Sean McElwee: Six Ways America Is Like a Third World Country

Although the U.S. is one of the richest societies in history, it still lags behind other developed nations in many important indicators of human development — key factors like how we educate our children, how we treat our prisoners, how we take care of the sick and more. In some instances, the U.S.’s performance is downright abysmal, far below foreign countries that are snidely looked-down-upon as “third world.” [..]
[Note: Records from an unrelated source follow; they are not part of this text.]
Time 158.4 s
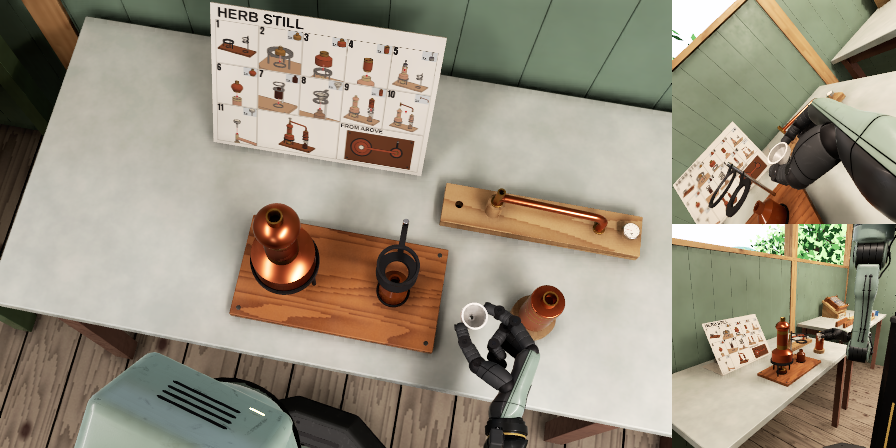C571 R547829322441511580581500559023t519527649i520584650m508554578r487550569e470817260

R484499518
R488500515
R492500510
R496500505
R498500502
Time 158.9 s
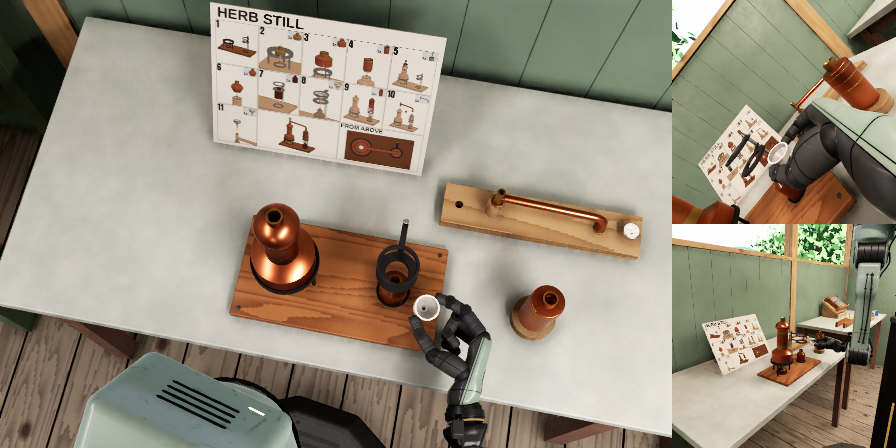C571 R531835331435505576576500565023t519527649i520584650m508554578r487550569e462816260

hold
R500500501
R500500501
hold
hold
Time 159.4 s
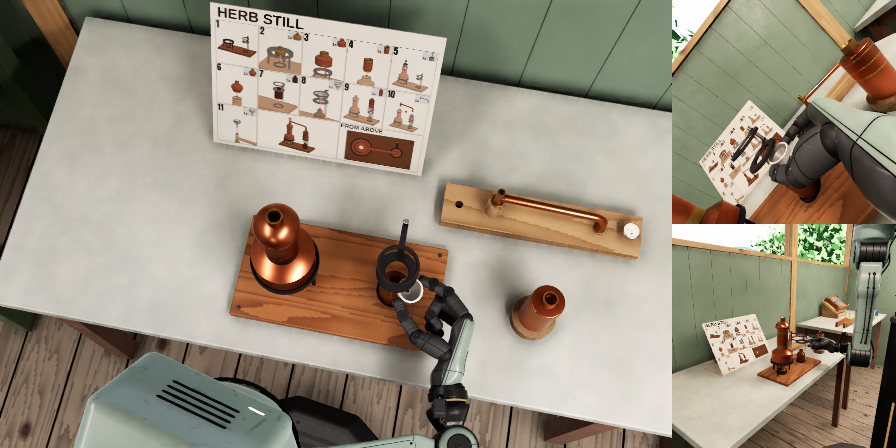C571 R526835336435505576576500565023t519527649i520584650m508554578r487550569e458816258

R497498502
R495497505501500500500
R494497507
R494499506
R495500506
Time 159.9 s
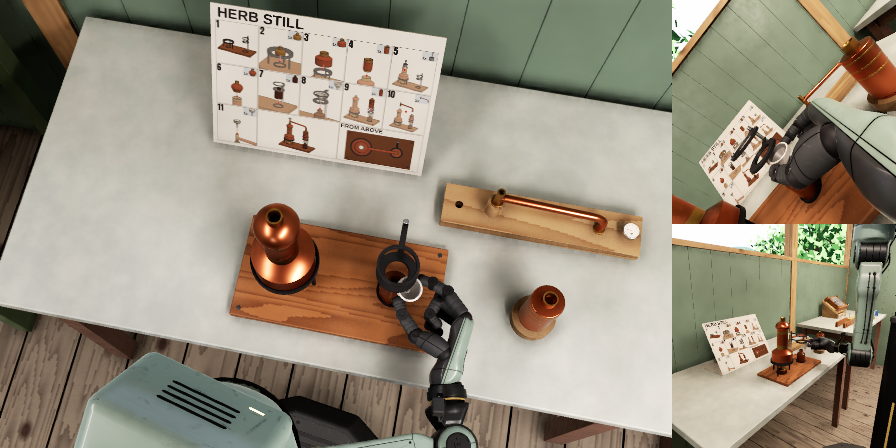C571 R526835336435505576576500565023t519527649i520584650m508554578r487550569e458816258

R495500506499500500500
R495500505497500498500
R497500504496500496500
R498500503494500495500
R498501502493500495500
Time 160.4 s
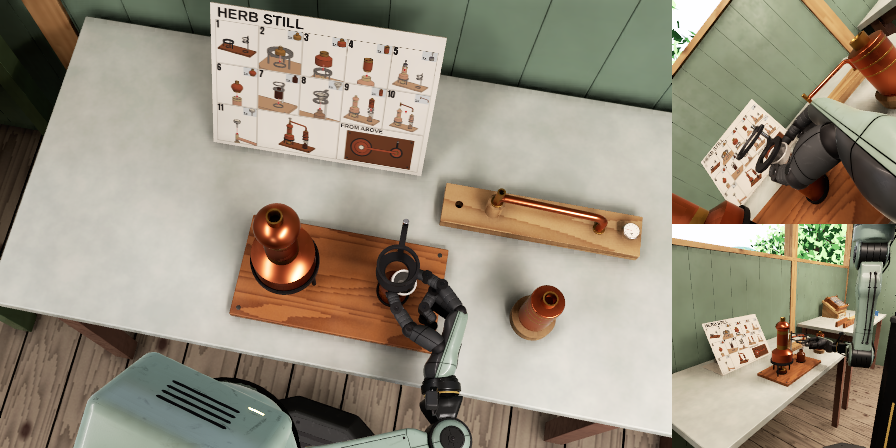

America is a great country, and it does many things well. But it has vast blind spots. The fact that nearly 6 million Americans, or 2.5 percent of the voting-age population, cannot vote because they have a felony on record means that politicians can lock up more and more citizens without fear of losing their seat. Our ideas of meritocracy and upward mobility blind us to the realities of class and inequality. Our health care system provides good care to some, but it comes at a cost — millions of people without health insurance. If we don’t critically examine these flaws, how can we ever hope to progress as a society?